París, La Loma, Beirut

Me da miedo el mundo, porque hasta en la muerte hemos sido parroquiales. ¿Cómo será abrir la puerta y encontrarte con un enemigo al que no conoces? ¿Cómo será que las balas te lleguen al cuerpo sin que sepas desde dónde? ¿Qué puede escucharse en las sienes o en las manos en una lluvia de fuego? ¿Alcanzarías a escapar? ¿Por qué crees que tu cuerpo sobreviviría, que no estás para morir así no más? 

Aterra ver la televisión y pensar en tu otro de Occidente, en el que no has sido porque naciste en un pequeño país a este lado del mar, e imaginarlo, a ese tu otro, yendo a un concierto, al que quizás irías si pudieras, quedándose ronco de tanto reír, gritar, saltar. Y de pronto las balas que lo acuestan en el piso y se duerme para siempre, sin despedirse de nadie. No lo conoces, jamás lo has visto, pero su rostro a alguien se te parece. Y ese sí que pudiste ser tú, porque la música era la misma del Deezer o del Ipod. 

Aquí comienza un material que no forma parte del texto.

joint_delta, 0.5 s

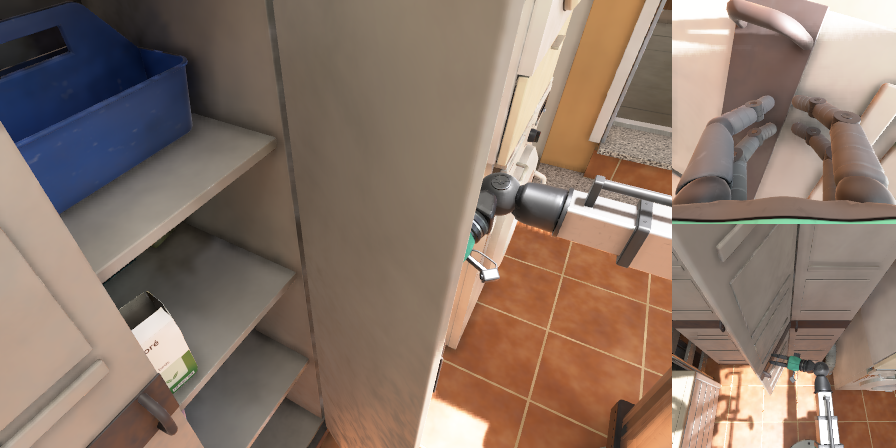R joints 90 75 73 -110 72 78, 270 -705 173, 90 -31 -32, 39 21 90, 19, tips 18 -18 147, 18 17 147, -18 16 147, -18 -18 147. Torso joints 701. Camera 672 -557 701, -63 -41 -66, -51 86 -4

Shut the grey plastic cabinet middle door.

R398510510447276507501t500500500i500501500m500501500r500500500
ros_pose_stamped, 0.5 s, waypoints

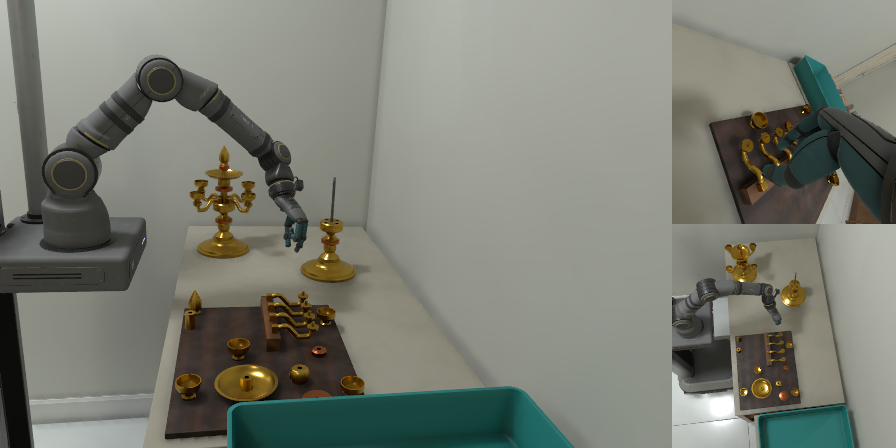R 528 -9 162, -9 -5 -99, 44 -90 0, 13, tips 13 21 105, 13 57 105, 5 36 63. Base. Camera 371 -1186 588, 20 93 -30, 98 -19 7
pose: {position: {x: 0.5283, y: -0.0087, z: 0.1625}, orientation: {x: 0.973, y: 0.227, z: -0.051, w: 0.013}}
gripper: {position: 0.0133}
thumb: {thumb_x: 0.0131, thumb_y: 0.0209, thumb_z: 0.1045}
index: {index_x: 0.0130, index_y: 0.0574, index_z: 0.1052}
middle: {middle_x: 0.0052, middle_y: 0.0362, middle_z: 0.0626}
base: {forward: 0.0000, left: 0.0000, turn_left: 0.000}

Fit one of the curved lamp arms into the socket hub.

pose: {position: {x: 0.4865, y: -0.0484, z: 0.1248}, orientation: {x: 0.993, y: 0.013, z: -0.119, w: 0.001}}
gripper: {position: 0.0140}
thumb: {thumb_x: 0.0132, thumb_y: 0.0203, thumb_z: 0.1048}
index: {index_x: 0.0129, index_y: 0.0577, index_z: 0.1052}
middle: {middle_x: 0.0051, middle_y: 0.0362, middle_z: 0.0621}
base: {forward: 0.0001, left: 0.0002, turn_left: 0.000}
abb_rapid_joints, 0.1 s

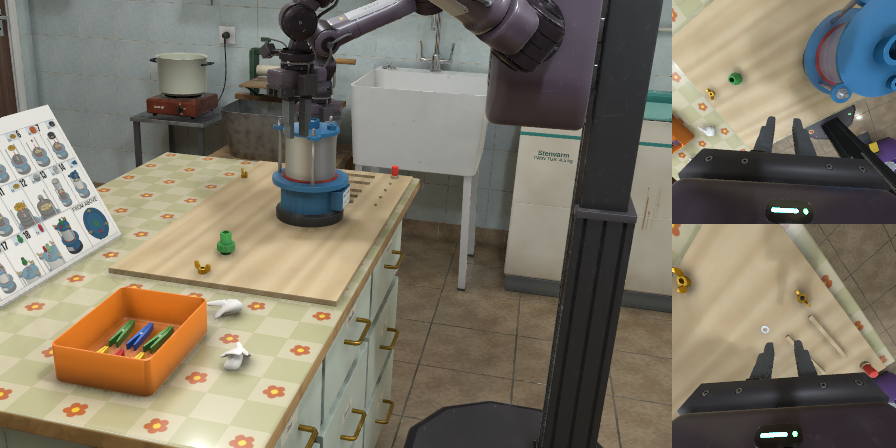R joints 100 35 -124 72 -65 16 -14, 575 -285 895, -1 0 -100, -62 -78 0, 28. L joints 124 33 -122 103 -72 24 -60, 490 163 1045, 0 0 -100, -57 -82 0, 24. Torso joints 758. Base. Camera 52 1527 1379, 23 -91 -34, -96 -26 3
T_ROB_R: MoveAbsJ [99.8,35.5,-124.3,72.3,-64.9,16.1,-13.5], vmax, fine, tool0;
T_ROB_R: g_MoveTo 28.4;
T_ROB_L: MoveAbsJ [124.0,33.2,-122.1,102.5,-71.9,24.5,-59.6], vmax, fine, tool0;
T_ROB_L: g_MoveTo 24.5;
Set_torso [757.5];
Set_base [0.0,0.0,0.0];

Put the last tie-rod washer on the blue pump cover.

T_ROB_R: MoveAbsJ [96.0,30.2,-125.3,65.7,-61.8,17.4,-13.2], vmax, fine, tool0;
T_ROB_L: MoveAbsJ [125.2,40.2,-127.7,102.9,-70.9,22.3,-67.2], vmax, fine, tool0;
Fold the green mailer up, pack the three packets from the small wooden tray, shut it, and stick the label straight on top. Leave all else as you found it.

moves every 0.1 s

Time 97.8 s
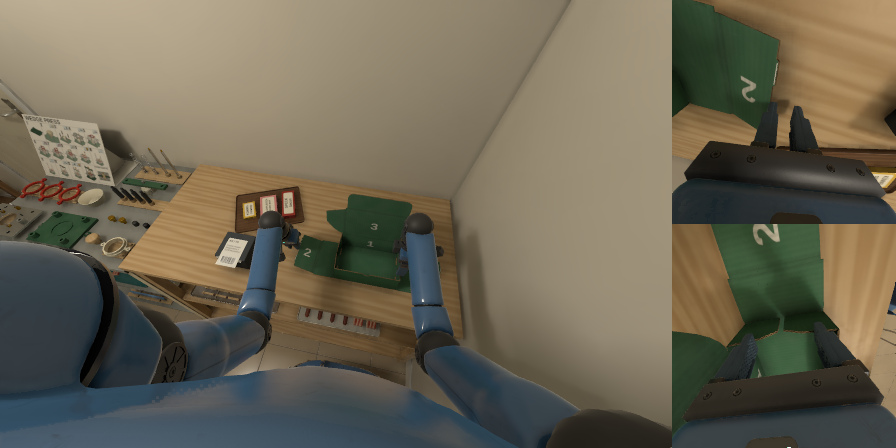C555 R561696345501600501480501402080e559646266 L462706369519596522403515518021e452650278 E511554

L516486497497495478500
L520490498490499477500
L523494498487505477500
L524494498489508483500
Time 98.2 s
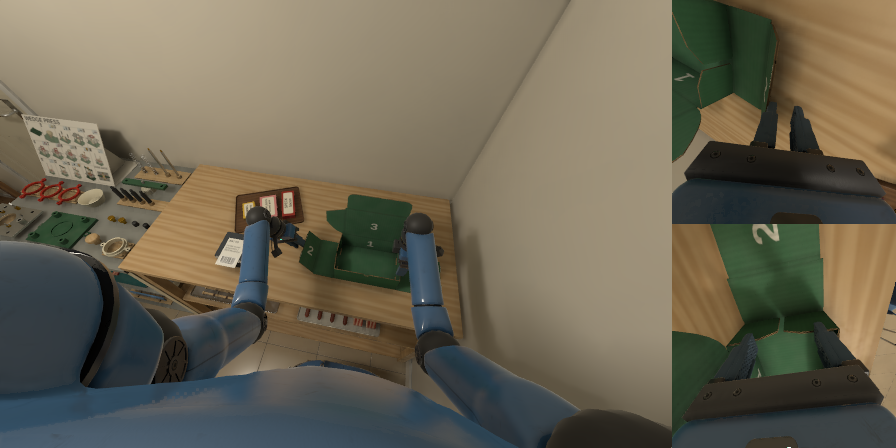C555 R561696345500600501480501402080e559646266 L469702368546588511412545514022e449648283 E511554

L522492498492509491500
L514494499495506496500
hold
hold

Asusta esa cercanía porque es la parroquia, lo que conoces, la que duele. No es lo mismo eso que pasa en los países cuyos nombres no sabes escribir, cuyos mapas no puedes ubicar. Ellos son de otra parroquia, están lejos, se diría que tampoco sienten, que sus niños están hechos de otro material, que la sangre siempre se les mezcla con arena del desierto, de un desierto que no conocerías porque tu paisaje siempre ha sido verde, húmedo. Pero al pensarlo despacio, ves que ellos son del mismo mundo, de la misma especie, que nace, crece, se reproduce y muere. 

Te cuesta, sí que cuesta, sentir el mismo dolor por ellos, pero para qué llenarte de dolores impostados, de banderas que no son símbolos, que no te dicen nada. Por eso tampoco duele tanto lo que pasa a la vuelta de tu casa, porque está después de la quebrada, detrás de un muro de casas. De allí solo te llega el sonido de las balas y no puedes, cómo lo harías, detenerte a pensar que cada estallido puede ser alguien que corre, alguien que cae, alguien que llora. Eso está allí, cerquita, pero lejos en tu mente.

El hecho, sin embargo, es que la parroquia asusta porque allí es donde vives, aunque no sea cierto, porque allí quieres ir, porque la has imaginado y la has visto en el cine y en las cenas de enamorados. Y eso que pasa en la pantalla, después vendrá y te pasará a ti, como en la publicidad de un canal de películas. El dolor, el temor, lo que saca al espíritu de su encierro, es la identidad que inventamos con el otro, que es uno mismo desdoblado en quien nunca has sido. 

¿Qué sigue, entonces? ¿A quién le toca el turno ahora? ¿No se trata de lo mismo esa balacera que desde hace semanas no se interrumpe en las noches, a cuatro cuadras de casa? ¿Cómo entender, entonces, la proximidad, la proxemia, el interés por el otro, la empatía, la tristeza compartida? ¿Cuál es la distancia, la verdadera distancia, que cobija los vínculos con el desconocido? 

¿Por qué puedo sentir el dolor de París ahora mismo pero se me demoran un poco en llegar el de La Loma y el de Beirut? ¿Cuáles son los límites de esta parroquia? ¿A quiénes no puedes ver?